L'IA democratizza la prototipazione, i designer devono spostarsi sul giudizio
Un designer veterano con quasi trent'anni di esperienza sostiene che la capacità dei non designer di creare prototipi generati dall'IA sia uno sviluppo positivo, poiché costringe la professione del design ad andare oltre il suo monopolio sulla produzione di artefatti. L'autore nota che i dirigenti senior ora portano prototipi creati dall'IA alle riunioni, minando i ruoli tradizionali del design. Tuttavia, sostiene che il vero valore del design è sempre stato il giudizio—sapere cosa non costruire—non la capacità di visualizzare idee. L'articolo traccia l'evoluzione da Flash a Figma e l'ascesa dei bootcamp e dei designfluencer, osservando che i sopravvissuti ai cambiamenti degli strumenti sono quelli con il miglior giudizio. Con l'IA che rende la produzione economica, la penalità per un cattivo giudizio diventa più severa nel tempo.

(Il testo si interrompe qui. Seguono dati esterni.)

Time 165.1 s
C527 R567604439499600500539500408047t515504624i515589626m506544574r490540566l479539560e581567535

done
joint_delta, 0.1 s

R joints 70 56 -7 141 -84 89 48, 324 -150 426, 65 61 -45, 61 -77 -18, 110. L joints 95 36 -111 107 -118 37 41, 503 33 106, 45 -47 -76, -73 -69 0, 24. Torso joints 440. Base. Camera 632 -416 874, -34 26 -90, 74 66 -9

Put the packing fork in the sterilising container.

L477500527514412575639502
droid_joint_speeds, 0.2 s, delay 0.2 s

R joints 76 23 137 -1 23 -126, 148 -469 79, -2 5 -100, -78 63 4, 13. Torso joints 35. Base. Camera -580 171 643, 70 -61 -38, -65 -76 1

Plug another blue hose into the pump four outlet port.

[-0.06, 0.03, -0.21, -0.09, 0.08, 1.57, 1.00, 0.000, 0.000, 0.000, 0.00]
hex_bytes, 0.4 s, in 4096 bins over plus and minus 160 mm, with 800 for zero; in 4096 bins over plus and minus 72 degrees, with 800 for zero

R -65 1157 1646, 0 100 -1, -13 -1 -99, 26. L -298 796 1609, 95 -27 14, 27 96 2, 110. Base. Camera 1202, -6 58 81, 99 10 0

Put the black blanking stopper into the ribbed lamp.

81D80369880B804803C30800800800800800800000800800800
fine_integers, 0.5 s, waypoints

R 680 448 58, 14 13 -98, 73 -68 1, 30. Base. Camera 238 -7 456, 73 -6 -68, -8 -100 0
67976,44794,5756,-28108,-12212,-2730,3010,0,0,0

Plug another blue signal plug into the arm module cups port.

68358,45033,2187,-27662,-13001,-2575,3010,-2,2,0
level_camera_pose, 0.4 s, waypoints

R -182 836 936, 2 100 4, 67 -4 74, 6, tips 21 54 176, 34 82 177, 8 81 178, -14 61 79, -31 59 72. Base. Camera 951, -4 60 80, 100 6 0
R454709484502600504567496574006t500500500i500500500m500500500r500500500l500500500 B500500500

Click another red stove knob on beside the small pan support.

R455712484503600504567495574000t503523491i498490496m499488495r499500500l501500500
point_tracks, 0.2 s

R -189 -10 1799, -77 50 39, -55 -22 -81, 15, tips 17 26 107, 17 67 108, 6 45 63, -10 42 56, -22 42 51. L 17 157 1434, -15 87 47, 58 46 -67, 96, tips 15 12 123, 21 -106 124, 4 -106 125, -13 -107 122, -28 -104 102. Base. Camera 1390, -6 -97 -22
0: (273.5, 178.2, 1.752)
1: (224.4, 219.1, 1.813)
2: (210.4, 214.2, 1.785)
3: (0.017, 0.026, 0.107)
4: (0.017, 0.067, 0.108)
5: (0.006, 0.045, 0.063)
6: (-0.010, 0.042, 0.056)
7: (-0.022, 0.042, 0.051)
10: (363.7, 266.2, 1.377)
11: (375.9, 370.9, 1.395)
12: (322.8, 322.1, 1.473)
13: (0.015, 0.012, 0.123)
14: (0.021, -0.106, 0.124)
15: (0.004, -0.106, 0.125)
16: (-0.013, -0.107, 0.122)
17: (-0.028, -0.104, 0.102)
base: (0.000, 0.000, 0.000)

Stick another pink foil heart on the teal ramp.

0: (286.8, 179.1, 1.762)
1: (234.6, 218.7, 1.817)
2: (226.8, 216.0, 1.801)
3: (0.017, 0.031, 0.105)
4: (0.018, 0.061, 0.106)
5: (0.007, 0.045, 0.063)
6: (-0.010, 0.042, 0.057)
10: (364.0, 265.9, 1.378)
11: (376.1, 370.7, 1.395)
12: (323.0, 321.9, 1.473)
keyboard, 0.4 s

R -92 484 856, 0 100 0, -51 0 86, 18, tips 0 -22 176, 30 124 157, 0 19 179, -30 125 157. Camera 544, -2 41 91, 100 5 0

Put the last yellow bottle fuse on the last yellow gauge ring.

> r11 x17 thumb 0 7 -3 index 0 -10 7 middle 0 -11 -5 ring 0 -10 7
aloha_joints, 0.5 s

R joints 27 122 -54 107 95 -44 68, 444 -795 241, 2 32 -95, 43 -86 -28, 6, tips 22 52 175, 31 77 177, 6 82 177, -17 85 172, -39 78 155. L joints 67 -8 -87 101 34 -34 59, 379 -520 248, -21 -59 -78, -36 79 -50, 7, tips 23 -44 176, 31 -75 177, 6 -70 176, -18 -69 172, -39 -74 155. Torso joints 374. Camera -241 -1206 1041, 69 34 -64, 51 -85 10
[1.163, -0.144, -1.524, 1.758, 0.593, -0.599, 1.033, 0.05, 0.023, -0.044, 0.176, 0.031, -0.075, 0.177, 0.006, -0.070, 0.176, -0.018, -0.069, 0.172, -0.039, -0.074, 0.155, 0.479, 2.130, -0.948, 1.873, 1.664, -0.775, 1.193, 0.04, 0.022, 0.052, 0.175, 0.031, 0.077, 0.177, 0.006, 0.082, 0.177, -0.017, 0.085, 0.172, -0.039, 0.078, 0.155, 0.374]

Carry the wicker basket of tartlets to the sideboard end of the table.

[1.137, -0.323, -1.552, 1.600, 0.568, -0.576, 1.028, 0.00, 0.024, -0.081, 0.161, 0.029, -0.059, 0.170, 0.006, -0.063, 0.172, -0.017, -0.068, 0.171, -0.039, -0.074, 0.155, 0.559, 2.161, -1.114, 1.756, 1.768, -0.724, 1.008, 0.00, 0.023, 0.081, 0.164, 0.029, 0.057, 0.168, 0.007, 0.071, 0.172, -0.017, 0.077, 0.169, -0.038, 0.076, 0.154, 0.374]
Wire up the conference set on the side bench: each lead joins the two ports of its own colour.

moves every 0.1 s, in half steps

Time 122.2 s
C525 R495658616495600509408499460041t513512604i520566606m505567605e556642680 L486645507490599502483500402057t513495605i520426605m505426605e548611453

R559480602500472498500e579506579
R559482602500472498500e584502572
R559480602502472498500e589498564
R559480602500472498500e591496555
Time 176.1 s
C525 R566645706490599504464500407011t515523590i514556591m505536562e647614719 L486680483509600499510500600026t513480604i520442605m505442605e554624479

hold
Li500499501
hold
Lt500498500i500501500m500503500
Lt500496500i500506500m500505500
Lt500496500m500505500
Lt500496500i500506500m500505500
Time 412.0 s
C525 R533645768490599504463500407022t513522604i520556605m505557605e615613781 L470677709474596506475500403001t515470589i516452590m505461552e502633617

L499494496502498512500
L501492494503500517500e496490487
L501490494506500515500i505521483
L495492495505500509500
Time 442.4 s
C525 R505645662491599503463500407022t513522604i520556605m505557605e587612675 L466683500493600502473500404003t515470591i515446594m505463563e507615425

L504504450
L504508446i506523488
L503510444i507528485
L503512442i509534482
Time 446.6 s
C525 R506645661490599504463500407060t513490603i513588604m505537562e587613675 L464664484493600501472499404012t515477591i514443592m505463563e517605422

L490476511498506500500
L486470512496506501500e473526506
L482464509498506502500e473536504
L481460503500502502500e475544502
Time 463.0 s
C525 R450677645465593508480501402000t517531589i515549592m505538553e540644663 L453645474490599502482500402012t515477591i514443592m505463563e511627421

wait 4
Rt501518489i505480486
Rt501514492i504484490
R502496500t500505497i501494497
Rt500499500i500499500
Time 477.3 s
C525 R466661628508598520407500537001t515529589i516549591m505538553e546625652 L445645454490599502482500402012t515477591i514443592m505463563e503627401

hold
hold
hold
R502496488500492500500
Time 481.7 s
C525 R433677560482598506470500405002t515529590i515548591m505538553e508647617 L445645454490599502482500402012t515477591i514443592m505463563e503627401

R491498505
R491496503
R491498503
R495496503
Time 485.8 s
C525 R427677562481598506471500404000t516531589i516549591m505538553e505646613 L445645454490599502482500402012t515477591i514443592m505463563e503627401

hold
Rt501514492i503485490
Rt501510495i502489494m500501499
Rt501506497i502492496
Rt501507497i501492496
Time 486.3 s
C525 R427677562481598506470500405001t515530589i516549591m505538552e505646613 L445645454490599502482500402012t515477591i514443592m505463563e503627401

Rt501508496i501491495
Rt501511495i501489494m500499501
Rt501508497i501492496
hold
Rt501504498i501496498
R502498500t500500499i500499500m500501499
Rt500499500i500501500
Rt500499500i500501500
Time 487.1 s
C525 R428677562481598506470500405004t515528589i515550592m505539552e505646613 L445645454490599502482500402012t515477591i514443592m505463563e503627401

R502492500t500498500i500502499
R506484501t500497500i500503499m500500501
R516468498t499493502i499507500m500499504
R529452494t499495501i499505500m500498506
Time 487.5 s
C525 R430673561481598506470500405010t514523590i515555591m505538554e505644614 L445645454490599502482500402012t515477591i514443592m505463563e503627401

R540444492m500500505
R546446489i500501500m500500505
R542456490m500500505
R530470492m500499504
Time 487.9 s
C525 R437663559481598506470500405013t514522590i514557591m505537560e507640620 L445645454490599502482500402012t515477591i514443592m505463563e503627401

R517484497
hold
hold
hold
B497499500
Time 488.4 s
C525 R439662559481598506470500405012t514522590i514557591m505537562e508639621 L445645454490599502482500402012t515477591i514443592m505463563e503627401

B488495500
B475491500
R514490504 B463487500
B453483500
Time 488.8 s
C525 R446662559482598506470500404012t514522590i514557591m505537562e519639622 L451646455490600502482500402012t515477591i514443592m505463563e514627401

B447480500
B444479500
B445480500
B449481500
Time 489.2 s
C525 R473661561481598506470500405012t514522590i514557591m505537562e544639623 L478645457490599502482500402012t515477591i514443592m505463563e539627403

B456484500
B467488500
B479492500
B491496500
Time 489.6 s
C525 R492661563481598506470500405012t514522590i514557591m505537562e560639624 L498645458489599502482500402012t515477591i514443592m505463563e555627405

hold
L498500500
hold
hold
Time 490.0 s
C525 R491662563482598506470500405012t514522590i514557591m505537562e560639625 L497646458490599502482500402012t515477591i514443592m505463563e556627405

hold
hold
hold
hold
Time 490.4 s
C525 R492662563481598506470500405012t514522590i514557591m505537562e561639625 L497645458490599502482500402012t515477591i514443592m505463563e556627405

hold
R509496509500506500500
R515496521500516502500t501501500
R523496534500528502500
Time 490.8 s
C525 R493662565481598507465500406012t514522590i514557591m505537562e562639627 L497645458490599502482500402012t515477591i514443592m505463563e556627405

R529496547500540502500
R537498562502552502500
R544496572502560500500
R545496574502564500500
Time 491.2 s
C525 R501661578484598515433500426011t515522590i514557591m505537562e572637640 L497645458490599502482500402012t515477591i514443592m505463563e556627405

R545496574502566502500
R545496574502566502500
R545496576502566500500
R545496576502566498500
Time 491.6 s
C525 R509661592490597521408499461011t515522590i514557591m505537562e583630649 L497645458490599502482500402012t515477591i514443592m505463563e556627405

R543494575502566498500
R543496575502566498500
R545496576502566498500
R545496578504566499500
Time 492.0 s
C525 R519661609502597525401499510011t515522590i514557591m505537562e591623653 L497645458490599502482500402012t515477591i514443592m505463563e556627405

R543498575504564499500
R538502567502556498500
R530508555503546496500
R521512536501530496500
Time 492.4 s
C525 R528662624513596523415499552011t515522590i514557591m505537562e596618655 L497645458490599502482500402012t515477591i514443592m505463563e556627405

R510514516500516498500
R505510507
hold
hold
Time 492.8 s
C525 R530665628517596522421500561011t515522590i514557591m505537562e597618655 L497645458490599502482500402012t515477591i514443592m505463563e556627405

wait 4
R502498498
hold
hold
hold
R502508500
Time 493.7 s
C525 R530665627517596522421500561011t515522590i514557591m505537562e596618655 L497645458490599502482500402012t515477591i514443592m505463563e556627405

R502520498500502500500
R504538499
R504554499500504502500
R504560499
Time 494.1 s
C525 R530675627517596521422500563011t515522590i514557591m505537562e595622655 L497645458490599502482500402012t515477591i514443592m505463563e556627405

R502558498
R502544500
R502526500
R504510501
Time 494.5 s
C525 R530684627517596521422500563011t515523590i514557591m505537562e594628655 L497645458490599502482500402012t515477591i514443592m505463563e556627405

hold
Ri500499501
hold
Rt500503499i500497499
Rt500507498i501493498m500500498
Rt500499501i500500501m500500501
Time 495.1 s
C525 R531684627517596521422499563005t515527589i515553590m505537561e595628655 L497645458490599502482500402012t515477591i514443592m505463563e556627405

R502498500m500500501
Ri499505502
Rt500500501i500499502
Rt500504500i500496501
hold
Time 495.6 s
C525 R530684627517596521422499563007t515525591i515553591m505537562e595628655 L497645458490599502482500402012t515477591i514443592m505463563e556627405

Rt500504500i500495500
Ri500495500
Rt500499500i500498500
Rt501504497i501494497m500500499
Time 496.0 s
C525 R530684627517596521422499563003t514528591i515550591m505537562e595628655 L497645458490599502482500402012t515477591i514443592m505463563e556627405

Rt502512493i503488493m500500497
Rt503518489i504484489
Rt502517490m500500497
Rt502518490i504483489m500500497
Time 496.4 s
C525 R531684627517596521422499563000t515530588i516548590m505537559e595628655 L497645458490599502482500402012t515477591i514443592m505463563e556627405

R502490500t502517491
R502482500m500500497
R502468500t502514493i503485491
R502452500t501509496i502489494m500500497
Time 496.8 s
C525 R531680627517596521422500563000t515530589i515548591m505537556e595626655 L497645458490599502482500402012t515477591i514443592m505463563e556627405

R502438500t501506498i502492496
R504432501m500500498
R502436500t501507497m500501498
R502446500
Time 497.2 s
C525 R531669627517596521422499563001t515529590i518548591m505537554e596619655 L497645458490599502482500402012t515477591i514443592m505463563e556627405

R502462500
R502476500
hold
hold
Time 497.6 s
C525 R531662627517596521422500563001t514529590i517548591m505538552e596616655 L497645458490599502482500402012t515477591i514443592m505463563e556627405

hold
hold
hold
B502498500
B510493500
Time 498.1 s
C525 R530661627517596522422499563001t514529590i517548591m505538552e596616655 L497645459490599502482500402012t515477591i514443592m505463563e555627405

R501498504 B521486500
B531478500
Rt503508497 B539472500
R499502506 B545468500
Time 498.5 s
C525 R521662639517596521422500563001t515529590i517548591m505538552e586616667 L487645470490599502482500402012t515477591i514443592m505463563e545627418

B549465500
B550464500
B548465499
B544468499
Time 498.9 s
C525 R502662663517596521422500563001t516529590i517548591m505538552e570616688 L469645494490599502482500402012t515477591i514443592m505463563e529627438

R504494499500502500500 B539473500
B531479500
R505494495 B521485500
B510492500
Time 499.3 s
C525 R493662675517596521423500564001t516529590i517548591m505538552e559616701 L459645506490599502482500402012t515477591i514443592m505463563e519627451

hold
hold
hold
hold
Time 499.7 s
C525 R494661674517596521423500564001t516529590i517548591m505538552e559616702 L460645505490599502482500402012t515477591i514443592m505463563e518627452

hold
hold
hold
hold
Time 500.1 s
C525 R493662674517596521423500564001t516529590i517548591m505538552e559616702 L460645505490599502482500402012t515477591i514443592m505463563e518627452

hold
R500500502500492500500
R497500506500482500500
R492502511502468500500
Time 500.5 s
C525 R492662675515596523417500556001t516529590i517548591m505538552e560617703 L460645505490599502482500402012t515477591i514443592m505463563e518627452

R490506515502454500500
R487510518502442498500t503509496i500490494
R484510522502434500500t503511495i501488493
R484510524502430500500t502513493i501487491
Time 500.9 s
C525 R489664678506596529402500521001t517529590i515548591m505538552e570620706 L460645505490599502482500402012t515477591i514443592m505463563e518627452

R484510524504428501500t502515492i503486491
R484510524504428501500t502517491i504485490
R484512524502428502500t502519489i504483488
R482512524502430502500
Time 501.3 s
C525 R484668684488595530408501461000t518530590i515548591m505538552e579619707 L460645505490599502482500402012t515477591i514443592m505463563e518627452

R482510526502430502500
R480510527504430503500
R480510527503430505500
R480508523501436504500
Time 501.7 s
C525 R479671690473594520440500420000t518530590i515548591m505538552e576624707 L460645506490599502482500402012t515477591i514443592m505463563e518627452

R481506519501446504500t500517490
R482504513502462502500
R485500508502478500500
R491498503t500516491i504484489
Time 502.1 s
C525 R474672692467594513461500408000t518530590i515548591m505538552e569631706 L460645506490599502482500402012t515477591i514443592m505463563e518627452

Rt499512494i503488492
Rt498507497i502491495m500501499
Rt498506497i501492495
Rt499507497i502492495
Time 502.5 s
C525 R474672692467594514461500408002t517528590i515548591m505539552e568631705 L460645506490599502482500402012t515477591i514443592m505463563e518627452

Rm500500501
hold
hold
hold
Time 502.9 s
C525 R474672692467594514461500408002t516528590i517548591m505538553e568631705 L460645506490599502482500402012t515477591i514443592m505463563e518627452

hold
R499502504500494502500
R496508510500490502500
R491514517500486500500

L'autore conclude che i designer esperti sono necessari per identificare certezze premature e soluzioni imperfette, e che l'artefatto non è mai stato il nucleo del lavoro di design.
Fatti principali
- Un dirigente senior ha portato prototipi creati dall'IA a una riunione, frustrando un designer esperto.
- L'autore ha quasi trent'anni di esperienza nel design di prodotti digitali.
- L'autore ha vissuto la morte di Flash e le transizioni da Photoshop a Sketch a Figma.
- I bootcamp e l'era dei designfluencer sono citati come precedenti perturbazioni.
- L'autore sostiene che il valore del design ora si basa sul giudizio, non sulla produzione di artefatti.
- L'IA rende più facile la certezza prematura e dà alle idee mediocri una presentazione migliore.
- L'articolo afferma che l'artefatto è sempre stato il residuo visibile del lavoro, non il lavoro stesso.
- L'autore è ottimista sul fatto che l'IA permetterà ai designer di concentrarsi sul fatto che una cosa debba esistere.